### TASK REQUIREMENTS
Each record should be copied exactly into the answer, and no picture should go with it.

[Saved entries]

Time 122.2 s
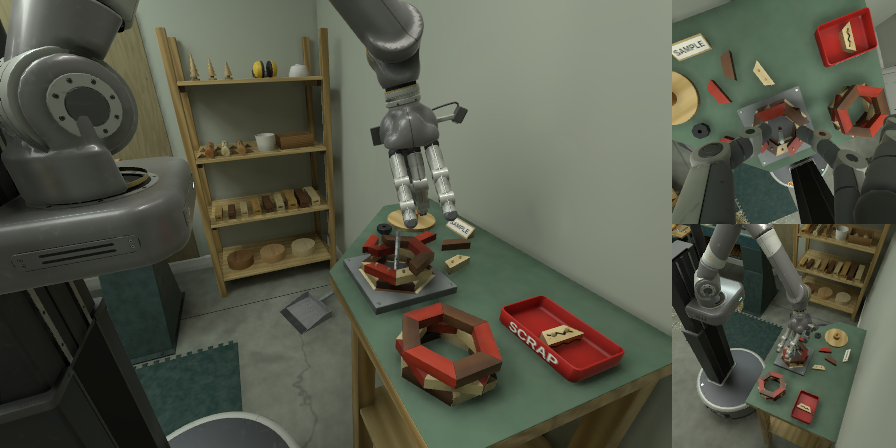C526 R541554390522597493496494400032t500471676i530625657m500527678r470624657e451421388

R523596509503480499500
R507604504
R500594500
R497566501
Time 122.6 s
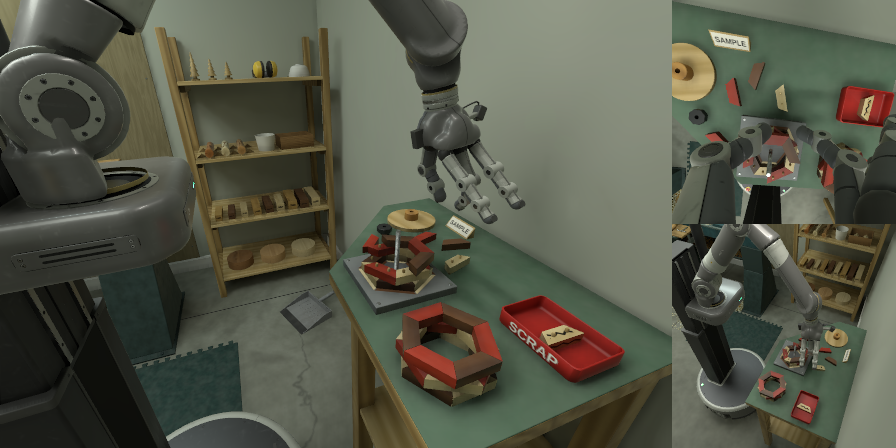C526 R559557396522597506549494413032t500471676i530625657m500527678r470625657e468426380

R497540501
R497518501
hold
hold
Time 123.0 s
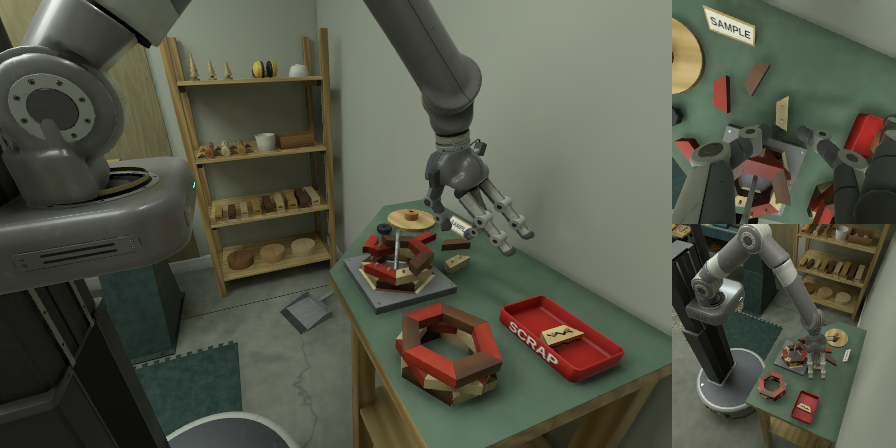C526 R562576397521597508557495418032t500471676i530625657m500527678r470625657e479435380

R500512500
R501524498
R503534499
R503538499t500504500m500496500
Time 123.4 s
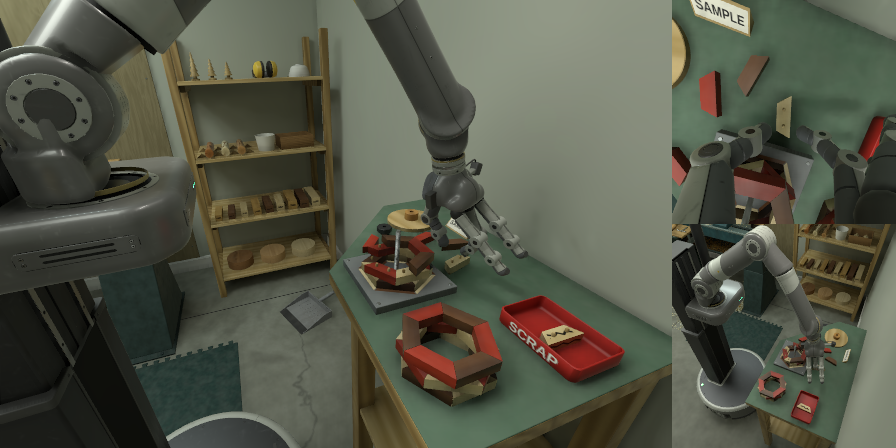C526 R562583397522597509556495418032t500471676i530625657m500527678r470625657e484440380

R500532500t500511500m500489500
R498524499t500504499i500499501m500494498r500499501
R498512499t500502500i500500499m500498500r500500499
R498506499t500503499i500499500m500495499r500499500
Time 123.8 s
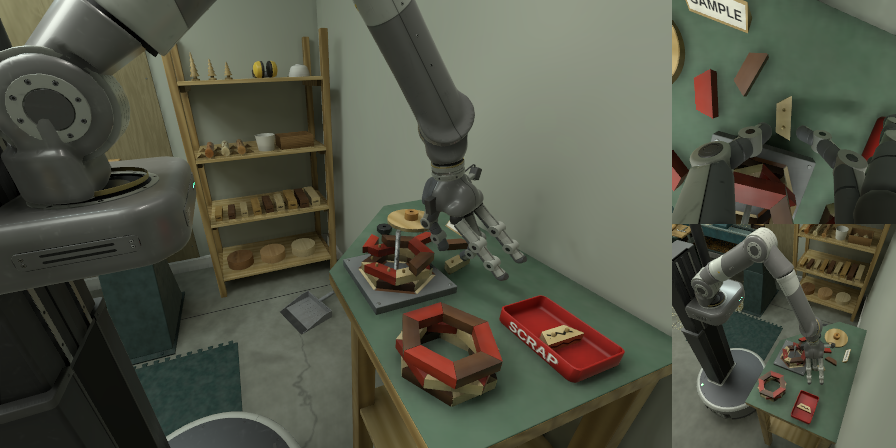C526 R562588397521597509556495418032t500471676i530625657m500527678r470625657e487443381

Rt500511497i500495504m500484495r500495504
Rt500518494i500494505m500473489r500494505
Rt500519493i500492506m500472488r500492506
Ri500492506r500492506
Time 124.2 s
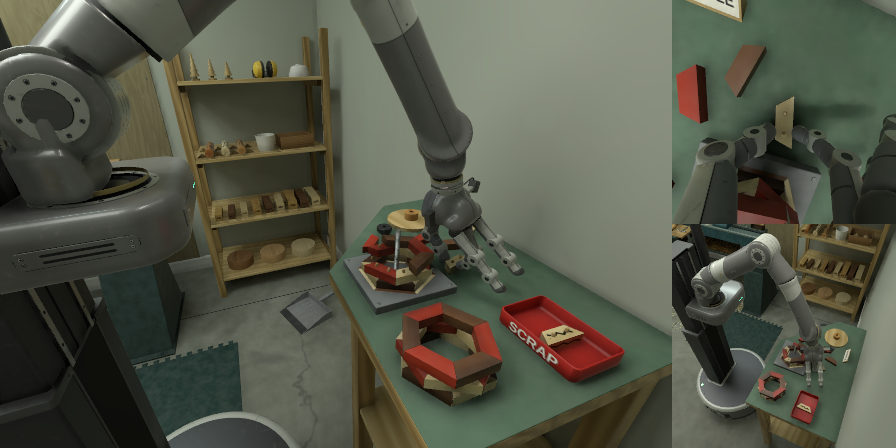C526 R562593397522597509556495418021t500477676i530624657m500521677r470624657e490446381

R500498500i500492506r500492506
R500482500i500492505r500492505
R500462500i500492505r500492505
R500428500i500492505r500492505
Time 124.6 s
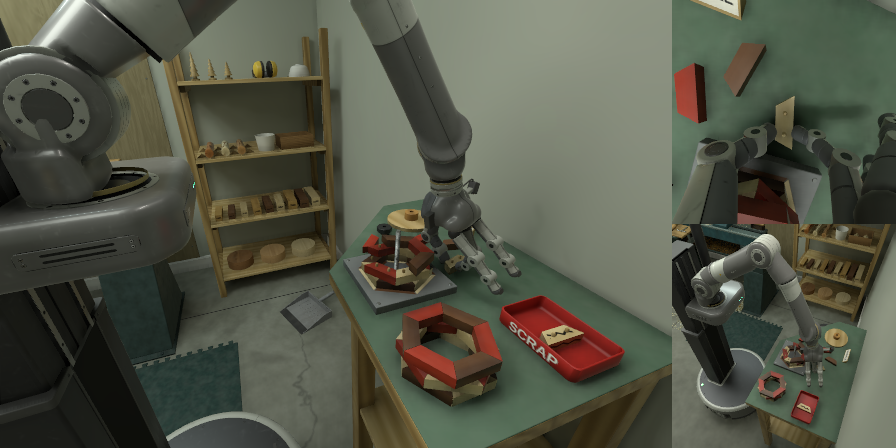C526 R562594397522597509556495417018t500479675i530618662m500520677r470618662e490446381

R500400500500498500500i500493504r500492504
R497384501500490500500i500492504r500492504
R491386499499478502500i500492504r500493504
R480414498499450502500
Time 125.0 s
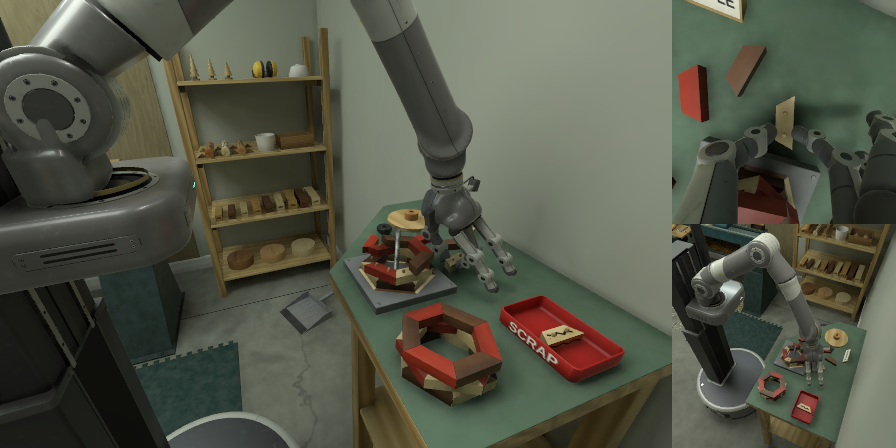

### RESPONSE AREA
Time 122.2 s
C526 R541554390522597493496494400032t500471676i530625657m500527678r470624657e451421388

R523596509503480499500
R507604504
R500594500
R497566501
Time 122.6 s
C526 R559557396522597506549494413032t500471676i530625657m500527678r470625657e468426380

R497540501
R497518501
hold
hold
Time 123.0 s
C526 R562576397521597508557495418032t500471676i530625657m500527678r470625657e479435380

R500512500
R501524498
R503534499
R503538499t500504500m500496500
Time 123.4 s
C526 R562583397522597509556495418032t500471676i530625657m500527678r470625657e484440380

R500532500t500511500m500489500
R498524499t500504499i500499501m500494498r500499501
R498512499t500502500i500500499m500498500r500500499
R498506499t500503499i500499500m500495499r500499500
Time 123.8 s
C526 R562588397521597509556495418032t500471676i530625657m500527678r470625657e487443381

Rt500511497i500495504m500484495r500495504
Rt500518494i500494505m500473489r500494505
Rt500519493i500492506m500472488r500492506
Ri500492506r500492506
Time 124.2 s
C526 R562593397522597509556495418021t500477676i530624657m500521677r470624657e490446381

R500498500i500492506r500492506
R500482500i500492505r500492505
R500462500i500492505r500492505
R500428500i500492505r500492505
Time 124.6 s
C526 R562594397522597509556495417018t500479675i530618662m500520677r470618662e490446381

R500400500500498500500i500493504r500492504
R497384501500490500500i500492504r500492504
R491386499499478502500i500492504r500493504
R480414498499450502500
Time 125.0 s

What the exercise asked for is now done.